Mit dem zweiten Durchgang (1994 – 1997) etablierte sich die Ausbildung und richtete sich an den Standards der Deutschen Gesellschaft für Supervision und Coaching (DGSv) aus. Sie wurde ferner vom Workshop Institute for Living Learning WILL-International (heute: Ruth Cohn Institut für Themenzentrierte Interaktion international) anerkannt und WILL-international setzte eine Kontrollkommission für unsere Ausbildung ein.
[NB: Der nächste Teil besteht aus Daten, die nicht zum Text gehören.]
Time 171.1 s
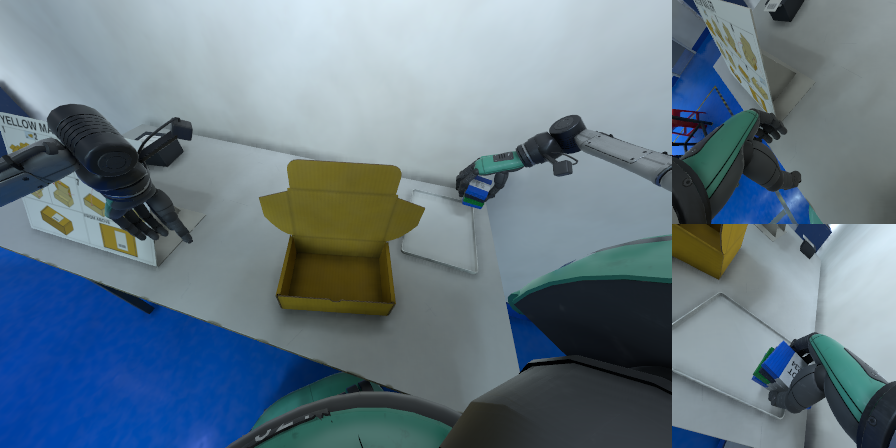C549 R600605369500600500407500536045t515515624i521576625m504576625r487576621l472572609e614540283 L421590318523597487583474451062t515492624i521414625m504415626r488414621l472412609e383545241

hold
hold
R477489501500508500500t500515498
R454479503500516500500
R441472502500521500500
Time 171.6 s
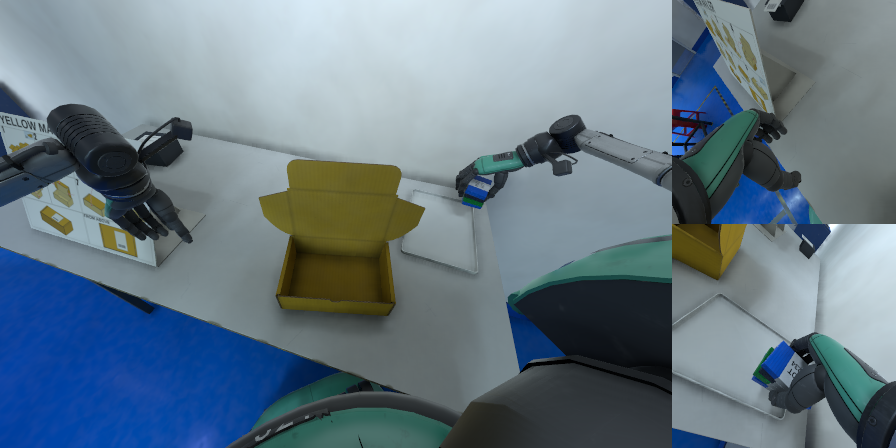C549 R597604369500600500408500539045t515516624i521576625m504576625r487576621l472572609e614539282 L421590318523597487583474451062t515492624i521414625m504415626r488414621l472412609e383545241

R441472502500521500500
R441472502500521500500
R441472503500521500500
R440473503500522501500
Wir führten die Arbeitsgemeinschaft in einen eingetragenen Verein als Träger über und wurden als Verein Mitglied der DGSv.
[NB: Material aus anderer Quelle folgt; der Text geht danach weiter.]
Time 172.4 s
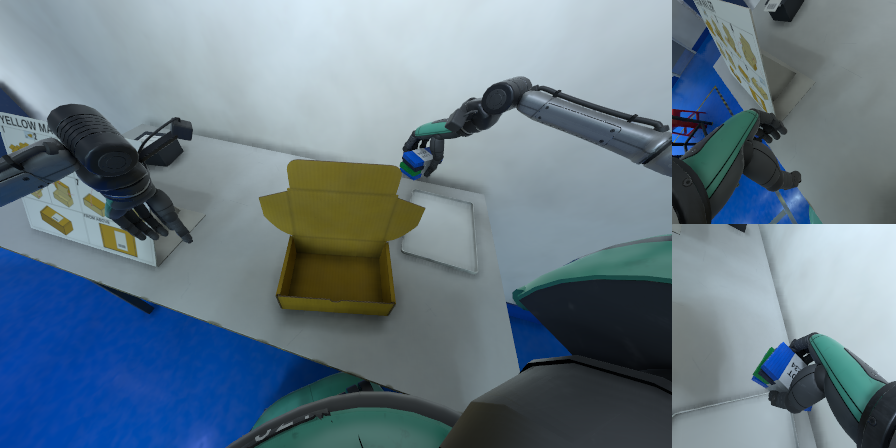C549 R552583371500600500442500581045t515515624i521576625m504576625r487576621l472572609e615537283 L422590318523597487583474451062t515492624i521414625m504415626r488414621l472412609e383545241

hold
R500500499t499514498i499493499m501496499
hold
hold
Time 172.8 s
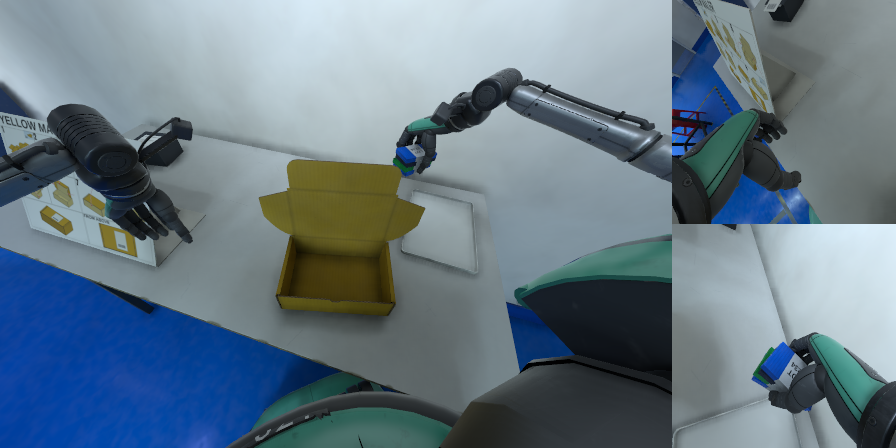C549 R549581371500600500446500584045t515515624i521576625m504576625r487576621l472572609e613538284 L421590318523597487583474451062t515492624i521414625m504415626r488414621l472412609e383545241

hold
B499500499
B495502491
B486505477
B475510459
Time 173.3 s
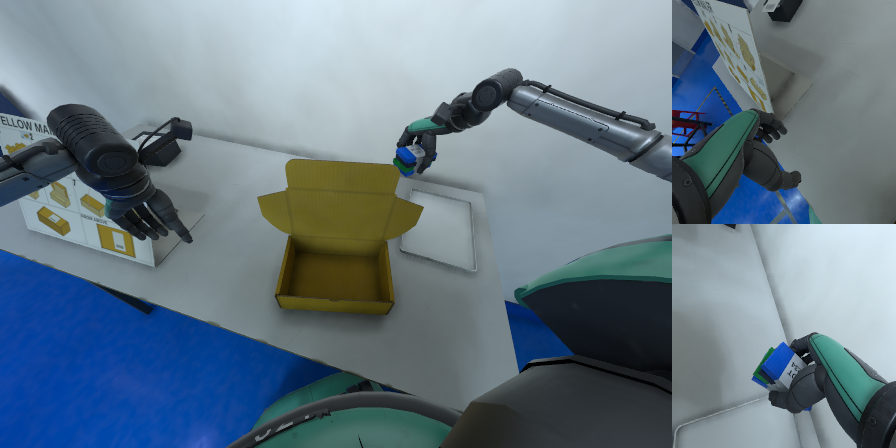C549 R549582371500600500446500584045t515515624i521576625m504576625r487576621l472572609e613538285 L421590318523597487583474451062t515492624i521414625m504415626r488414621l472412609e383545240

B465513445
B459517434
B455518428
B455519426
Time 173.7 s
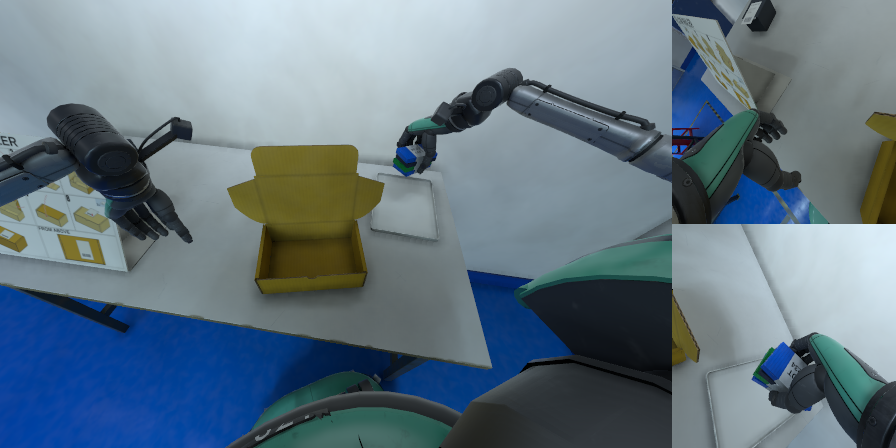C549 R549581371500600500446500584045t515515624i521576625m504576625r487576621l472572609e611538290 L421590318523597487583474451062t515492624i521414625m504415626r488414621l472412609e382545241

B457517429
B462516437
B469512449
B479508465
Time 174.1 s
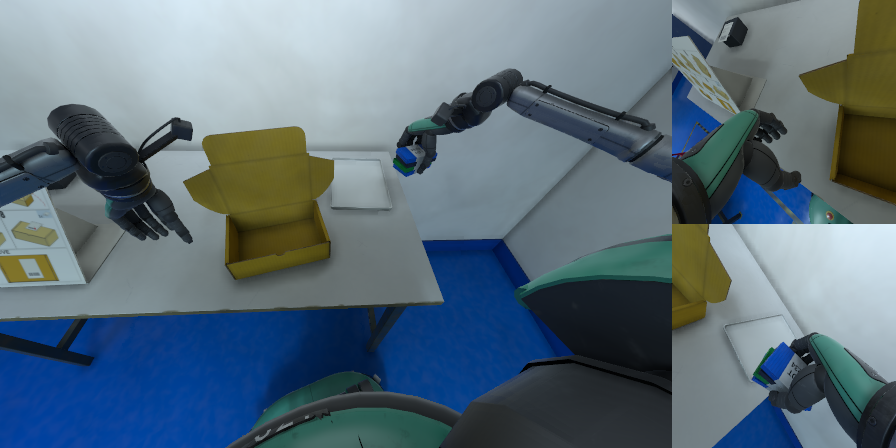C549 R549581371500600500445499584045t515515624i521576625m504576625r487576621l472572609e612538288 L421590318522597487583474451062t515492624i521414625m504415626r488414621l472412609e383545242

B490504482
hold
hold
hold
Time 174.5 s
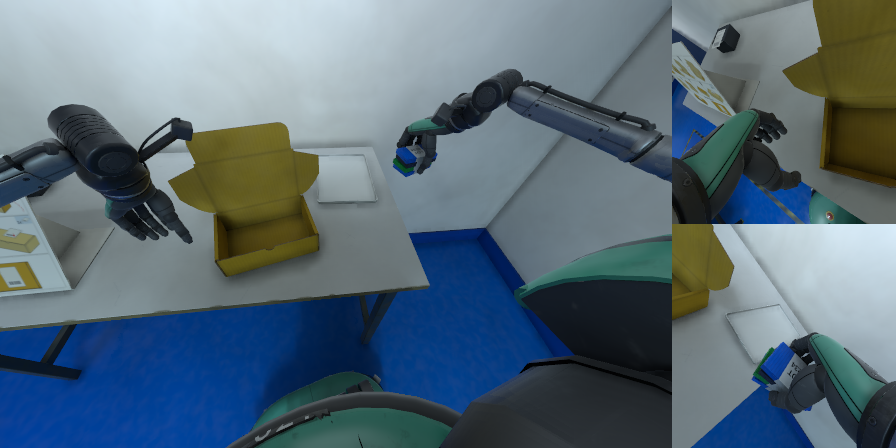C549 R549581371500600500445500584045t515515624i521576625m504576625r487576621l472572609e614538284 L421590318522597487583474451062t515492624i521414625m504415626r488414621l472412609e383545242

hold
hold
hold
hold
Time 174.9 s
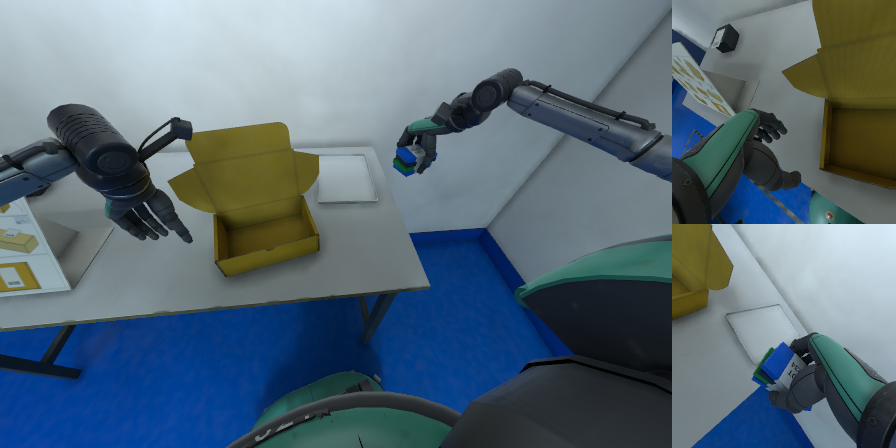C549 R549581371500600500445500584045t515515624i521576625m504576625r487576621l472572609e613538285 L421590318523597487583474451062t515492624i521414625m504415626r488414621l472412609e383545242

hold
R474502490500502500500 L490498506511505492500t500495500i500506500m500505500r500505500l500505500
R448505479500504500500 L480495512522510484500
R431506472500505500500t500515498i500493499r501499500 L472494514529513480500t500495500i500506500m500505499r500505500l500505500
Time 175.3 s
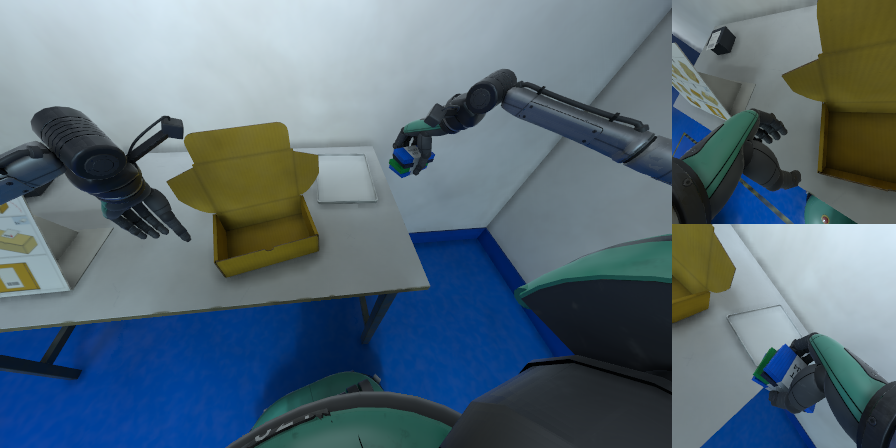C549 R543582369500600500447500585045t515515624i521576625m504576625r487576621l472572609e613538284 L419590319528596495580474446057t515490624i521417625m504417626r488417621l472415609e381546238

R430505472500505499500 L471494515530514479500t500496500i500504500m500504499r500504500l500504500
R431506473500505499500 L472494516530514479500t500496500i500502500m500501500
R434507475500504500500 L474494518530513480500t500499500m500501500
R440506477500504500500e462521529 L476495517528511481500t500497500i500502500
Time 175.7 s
2013 änderte der «Verein für Weiterbildung in Supervision auf der Grundlage der Themenzentrierten Interaktion e.V.» seinen Namen in «Supervision und TZI e.V.»
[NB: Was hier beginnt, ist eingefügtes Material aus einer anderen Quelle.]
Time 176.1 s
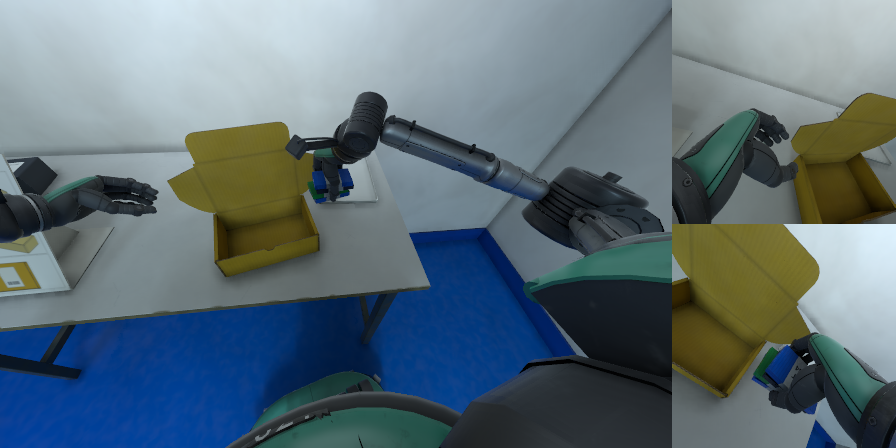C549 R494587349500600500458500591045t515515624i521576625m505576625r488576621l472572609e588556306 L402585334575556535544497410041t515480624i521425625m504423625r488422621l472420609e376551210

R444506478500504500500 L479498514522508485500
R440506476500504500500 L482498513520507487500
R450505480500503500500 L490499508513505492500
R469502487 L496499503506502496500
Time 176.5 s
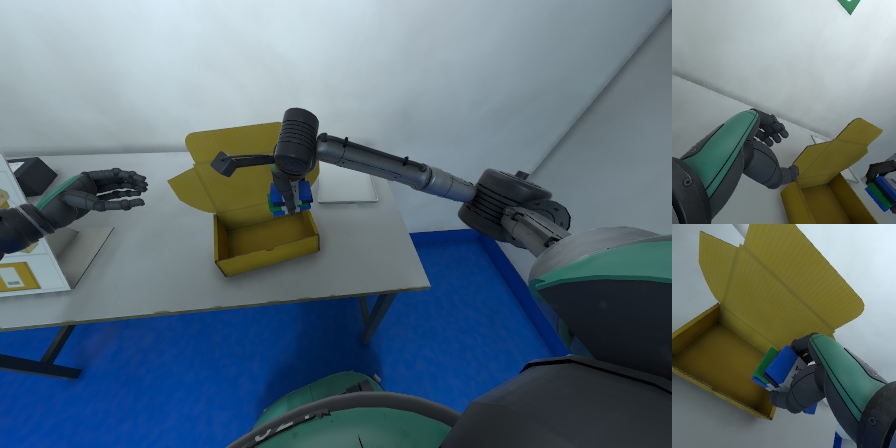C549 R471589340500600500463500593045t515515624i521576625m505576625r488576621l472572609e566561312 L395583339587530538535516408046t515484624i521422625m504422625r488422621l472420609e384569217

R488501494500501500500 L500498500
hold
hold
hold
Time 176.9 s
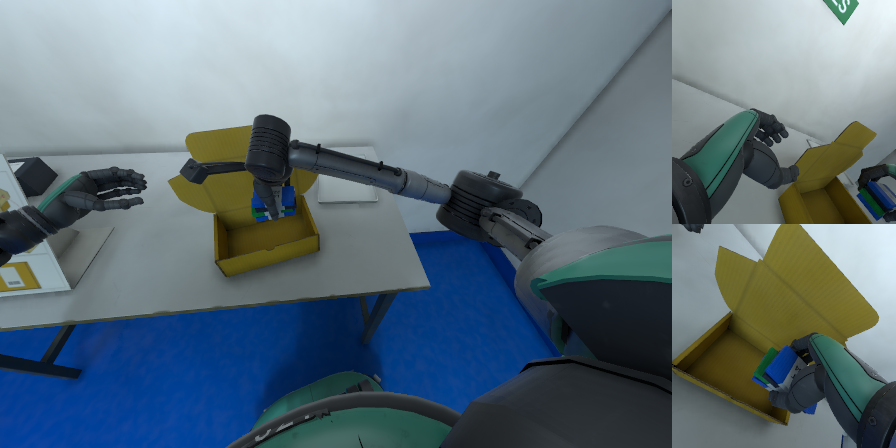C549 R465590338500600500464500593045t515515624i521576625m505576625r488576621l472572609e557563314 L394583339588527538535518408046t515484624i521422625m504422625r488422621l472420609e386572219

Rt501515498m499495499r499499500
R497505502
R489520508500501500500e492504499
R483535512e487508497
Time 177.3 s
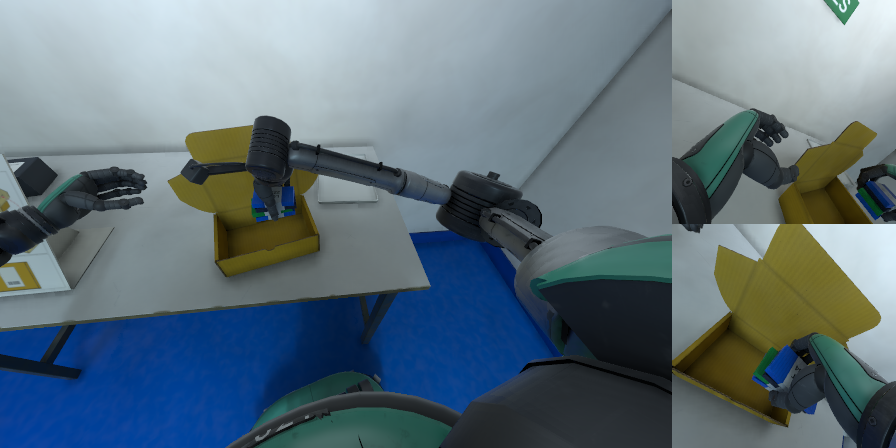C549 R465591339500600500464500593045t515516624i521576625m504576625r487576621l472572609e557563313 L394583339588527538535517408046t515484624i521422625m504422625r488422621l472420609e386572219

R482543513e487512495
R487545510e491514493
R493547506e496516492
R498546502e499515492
  1. Durchgang D01: 1990-1993, Pilotprojekt: Leitung: Ulla Wolter, Helmut Reichert, Janny Wolf-Hollander, Helmut Reiser, Peter Wendt
  2. Durchgang D02: 1994-1997: RegelausbildungLeitung: Janny Wolf-Hollander, Helmut Reichert
  3. Durchgang D03: 1997-2000: RegelausbildungLeitung: Brigitte Müller-Bülow, Helmut Reichert
  4. Durchgang D04: 2000-2003: Regelausbildung, Leitung: Janny Wolf-Hollander, Helmut Reichert
  5. Durchgang D05: 2004/05-2007 :Ergänzungsausbildung EA1,Leitung: Janny Wolf-Hollander, Helmut Reichert, Regina Hintner
  6. Durchgang D06: 2005-2008 Ergänzungsausbildung EA2, Leitung: Helmut Reichert, Brigitte Müller Bülow, David Keel
  7. Durchgang D07: 2007-2010 Ergänzungsausbildung EA3, Leitung: Helmut Reichert, Regina Hintner
  8. Durchgang D08: 2009-2012 Ergänzungsausbildung EA4, Leitung: Helmut Reichert, David Keel
  9. Durchgang D09: 2013-2016, Modularisierte Ausbildung M1-6  Leitung M1: David Keel, Annemarie Reber Kaestli, Helmut Reichert; M2: N.N.; M3: Helmut Reichert, Annemarie Reber Kaestli; M4: Viola Walter, David Keel; M5:  Dr. Sibilla Marelli Simon, Annemarie Reber Kaestli;  M6: David Keel, Annemarie Reber Kaestli, Helmut Reichert
  10. Durchgang D10: 2015-2018, Modularisierte Ausbildung M1-6 Leitung M1: David Keel, Annemarie Reber Kaestli, Helmut Reichert; M2: N.N.; M3: Helmut Reichert, Annemarie Reber Kaestli; M4: Viola Walter, David Keel; M5:  Dr. Sibilla Marelli Simon, Annemarie Reber Kaestli;  M6: David Keel, Annemarie Reber Kaestli, Helmut Reichert
  11. Durchgang D11: 2018-2021, Modularisierte Ausbildung M1-M6 (Status: läuft) Leitung M1: David Keel, Sabine Bremer, Rudolf Schieder, Helmut Reichert; M2: Sabine Bremer, Rudolf Schieder; M3: Helmut Reichert, N.N.;. M4: Viola Walter, David Keel; M5: Sabine Bremer, Rudolf Schieder;  M6: David Keel, Rudolf Schieder,  Sabine Bremer

In der fachlichen Auseinandersetzung mit den Formaten „Supervision“ und „Coaching“ entschieden sich Berufsverbände wie der BSO und die DGSv in den Zehnerjahren unseres Jahrhunderts „Coaching“ auch im Namen zu führen. Von Verbandseite gab’s unterschiedliche Positionen von „beide Begriffe sind synonym, nur die Milieus die sie brauchen, unterscheiden sich“ bis zu zu „beide Formate sind auch beraterisch sehr unterschiedlich“. Unsere Supervisisionsausbildung qualifiziert für Supervision und Coaching.
Aktuell bieten wir Ausbildungen in Coaching, Supervision, Organisationsberatung und Mediation an.